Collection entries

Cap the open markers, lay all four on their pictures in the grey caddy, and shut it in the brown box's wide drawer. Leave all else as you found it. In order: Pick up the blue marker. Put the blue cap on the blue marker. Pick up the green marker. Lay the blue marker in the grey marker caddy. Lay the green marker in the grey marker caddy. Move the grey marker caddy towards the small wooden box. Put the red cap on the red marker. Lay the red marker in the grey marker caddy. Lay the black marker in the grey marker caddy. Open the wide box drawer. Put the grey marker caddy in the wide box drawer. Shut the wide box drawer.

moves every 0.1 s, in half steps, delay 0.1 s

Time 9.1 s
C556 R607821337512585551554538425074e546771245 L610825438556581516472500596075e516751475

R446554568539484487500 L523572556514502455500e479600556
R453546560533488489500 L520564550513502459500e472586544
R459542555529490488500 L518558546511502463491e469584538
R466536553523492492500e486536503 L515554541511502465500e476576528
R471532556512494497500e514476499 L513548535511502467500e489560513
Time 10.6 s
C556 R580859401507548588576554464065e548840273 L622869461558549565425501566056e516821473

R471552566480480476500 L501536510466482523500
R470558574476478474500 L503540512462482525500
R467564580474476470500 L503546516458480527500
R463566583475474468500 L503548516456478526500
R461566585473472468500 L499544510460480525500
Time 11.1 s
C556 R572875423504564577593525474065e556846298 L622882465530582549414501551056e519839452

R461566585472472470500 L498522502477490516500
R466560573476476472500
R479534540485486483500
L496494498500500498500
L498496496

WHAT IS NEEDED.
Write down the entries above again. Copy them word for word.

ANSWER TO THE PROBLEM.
Cap the open markers, lay all four on their pictures in the grey caddy, and shut it in the brown box's wide drawer. Leave all else as you found it. In order: Pick up the blue marker. Put the blue cap on the blue marker. Pick up the green marker. Lay the blue marker in the grey marker caddy. Lay the green marker in the grey marker caddy. Move the grey marker caddy towards the small wooden box. Put the red cap on the red marker. Lay the red marker in the grey marker caddy. Lay the black marker in the grey marker caddy. Open the wide box drawer. Put the grey marker caddy in the wide box drawer. Shut the wide box drawer.

moves every 0.1 s, in half steps, delay 0.1 s

Time 9.1 s
C556 R607821337512585551554538425074e546771245 L610825438556581516472500596075e516751475

R446554568539484487500 L523572556514502455500e479600556
R453546560533488489500 L520564550513502459500e472586544
R459542555529490488500 L518558546511502463491e469584538
R466536553523492492500e486536503 L515554541511502465500e476576528
R471532556512494497500e514476499 L513548535511502467500e489560513
Time 10.6 s
C556 R580859401507548588576554464065e548840273 L622869461558549565425501566056e516821473

R471552566480480476500 L501536510466482523500
R470558574476478474500 L503540512462482525500
R467564580474476470500 L503546516458480527500
R463566583475474468500 L503548516456478526500
R461566585473472468500 L499544510460480525500
Time 11.1 s
C556 R572875423504564577593525474065e556846298 L622882465530582549414501551056e519839452

R461566585472472470500 L498522502477490516500
R466560573476476472500
R479534540485486483500
L496494498500500498500
L498496496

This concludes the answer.